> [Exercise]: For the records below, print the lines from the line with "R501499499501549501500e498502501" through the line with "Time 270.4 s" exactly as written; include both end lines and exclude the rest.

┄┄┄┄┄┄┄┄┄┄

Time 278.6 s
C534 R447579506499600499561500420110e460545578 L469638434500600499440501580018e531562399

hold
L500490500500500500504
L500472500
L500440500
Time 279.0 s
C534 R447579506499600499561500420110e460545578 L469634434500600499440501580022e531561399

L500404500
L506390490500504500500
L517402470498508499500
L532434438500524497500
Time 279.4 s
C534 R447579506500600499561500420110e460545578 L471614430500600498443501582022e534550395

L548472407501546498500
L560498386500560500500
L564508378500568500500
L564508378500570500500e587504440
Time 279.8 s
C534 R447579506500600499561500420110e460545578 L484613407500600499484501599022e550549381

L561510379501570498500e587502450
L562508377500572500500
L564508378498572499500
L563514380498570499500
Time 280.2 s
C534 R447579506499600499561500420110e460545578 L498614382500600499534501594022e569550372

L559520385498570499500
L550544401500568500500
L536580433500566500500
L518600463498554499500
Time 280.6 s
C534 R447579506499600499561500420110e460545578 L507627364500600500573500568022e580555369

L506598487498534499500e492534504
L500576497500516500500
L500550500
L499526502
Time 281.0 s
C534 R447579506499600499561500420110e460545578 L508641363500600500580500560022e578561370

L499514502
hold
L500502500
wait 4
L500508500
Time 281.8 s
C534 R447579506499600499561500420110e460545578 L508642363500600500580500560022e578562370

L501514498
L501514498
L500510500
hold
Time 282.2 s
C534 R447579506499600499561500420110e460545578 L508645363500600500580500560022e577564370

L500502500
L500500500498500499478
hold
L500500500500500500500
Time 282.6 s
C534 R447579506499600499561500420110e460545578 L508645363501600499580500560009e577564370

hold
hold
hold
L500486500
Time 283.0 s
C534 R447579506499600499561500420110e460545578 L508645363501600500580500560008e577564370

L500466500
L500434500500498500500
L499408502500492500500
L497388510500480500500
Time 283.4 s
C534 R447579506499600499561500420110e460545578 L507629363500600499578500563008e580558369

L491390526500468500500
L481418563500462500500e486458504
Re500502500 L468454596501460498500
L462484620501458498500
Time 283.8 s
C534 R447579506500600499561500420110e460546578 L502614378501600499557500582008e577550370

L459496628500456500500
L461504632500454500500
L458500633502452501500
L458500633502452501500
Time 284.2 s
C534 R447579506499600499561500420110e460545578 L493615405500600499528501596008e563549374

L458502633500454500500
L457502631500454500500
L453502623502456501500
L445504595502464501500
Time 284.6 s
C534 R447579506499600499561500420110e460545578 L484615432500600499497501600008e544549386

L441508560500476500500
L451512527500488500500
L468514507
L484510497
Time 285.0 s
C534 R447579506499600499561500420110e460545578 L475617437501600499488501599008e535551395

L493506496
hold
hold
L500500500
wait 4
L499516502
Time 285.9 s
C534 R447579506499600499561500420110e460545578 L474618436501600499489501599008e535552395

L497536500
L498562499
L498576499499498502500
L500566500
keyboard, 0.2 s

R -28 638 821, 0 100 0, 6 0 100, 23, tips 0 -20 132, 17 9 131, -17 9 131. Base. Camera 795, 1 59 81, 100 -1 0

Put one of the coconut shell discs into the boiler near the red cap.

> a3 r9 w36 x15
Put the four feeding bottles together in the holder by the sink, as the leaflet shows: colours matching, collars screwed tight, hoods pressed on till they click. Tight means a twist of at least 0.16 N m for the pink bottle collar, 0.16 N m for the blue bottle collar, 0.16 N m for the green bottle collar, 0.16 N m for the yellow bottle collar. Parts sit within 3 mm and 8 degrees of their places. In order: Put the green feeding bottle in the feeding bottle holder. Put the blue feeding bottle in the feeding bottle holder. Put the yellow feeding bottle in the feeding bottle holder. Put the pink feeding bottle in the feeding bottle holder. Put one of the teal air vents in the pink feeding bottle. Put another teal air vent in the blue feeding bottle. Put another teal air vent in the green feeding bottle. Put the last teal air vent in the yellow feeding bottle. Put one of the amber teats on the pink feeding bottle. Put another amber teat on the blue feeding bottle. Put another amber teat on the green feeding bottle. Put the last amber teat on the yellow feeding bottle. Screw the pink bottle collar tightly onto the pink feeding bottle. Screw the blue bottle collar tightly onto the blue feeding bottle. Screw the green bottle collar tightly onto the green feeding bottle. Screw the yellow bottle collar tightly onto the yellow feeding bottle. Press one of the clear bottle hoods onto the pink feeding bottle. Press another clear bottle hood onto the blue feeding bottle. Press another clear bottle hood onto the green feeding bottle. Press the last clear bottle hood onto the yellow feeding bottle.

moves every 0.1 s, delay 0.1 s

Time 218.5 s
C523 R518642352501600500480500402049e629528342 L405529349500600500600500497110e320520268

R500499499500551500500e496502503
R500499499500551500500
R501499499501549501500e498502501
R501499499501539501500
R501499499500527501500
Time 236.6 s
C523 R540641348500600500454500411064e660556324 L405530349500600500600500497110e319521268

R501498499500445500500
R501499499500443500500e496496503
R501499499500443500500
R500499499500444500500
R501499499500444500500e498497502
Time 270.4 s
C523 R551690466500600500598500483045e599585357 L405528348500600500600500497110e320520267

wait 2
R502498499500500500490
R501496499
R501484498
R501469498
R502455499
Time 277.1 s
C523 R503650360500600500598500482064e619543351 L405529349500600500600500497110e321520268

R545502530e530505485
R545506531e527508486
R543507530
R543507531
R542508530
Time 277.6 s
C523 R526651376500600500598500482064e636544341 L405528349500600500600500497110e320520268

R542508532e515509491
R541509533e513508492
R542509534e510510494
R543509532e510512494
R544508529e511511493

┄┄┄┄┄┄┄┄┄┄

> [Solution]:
R501499499501549501500e498502501
R501499499501539501500
R501499499500527501500
Time 236.6 s
C523 R540641348500600500454500411064e660556324 L405530349500600500600500497110e319521268

R501498499500445500500
R501499499500443500500e496496503
R501499499500443500500
R500499499500444500500
R501499499500444500500e498497502
Time 270.4 s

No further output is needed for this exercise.